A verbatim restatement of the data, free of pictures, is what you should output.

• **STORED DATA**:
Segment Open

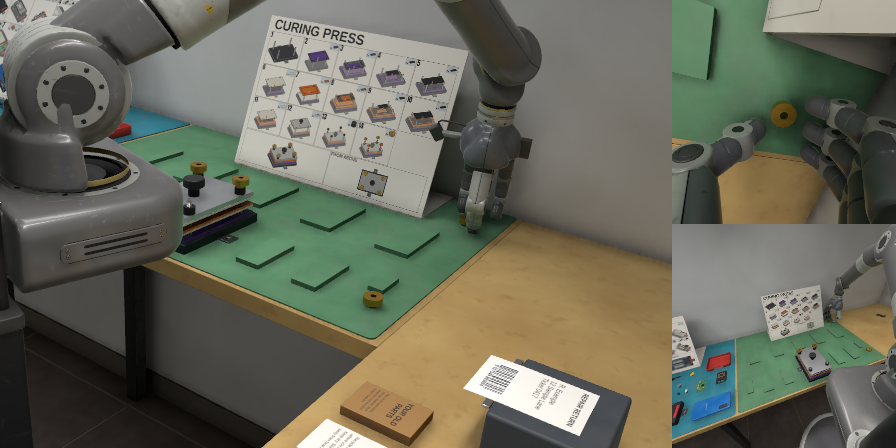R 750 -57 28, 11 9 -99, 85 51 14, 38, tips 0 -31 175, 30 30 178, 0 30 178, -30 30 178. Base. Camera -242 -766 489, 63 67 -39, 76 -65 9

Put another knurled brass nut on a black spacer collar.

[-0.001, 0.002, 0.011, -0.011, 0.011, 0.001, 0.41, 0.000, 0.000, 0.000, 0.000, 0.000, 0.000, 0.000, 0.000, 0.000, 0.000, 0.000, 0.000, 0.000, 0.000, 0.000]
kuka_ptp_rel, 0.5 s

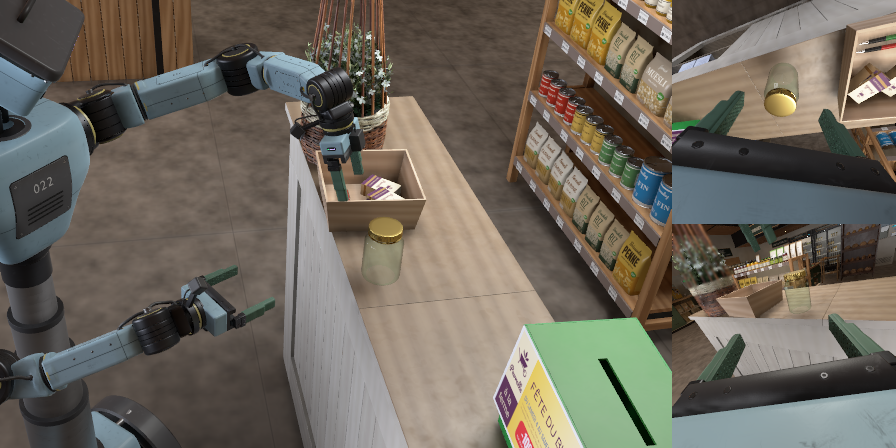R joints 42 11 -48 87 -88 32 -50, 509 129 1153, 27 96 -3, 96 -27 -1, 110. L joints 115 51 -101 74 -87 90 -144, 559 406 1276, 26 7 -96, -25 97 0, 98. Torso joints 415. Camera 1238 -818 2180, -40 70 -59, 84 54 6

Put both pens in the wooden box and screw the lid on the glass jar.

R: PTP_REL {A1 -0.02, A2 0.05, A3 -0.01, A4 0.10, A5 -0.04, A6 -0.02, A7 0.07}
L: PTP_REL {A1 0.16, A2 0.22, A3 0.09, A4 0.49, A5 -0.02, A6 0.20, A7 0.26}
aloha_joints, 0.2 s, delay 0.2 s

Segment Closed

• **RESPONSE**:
R 750 -57 28, 11 9 -99, 85 51 14, 38, tips 0 -31 175, 30 30 178, 0 30 178, -30 30 178. Base. Camera -242 -766 489, 63 67 -39, 76 -65 9

Put another knurled brass nut on a black spacer collar.

[-0.001, 0.002, 0.011, -0.011, 0.011, 0.001, 0.41, 0.000, 0.000, 0.000, 0.000, 0.000, 0.000, 0.000, 0.000, 0.000, 0.000, 0.000, 0.000, 0.000, 0.000, 0.000]
kuka_ptp_rel, 0.5 s

R joints 42 11 -48 87 -88 32 -50, 509 129 1153, 27 96 -3, 96 -27 -1, 110. L joints 115 51 -101 74 -87 90 -144, 559 406 1276, 26 7 -96, -25 97 0, 98. Torso joints 415. Camera 1238 -818 2180, -40 70 -59, 84 54 6

Put both pens in the wooden box and screw the lid on the glass jar.

R: PTP_REL {A1 -0.02, A2 0.05, A3 -0.01, A4 0.10, A5 -0.04, A6 -0.02, A7 0.07}
L: PTP_REL {A1 0.16, A2 0.22, A3 0.09, A4 0.49, A5 -0.02, A6 0.20, A7 0.26}
aloha_joints, 0.2 s, delay 0.2 s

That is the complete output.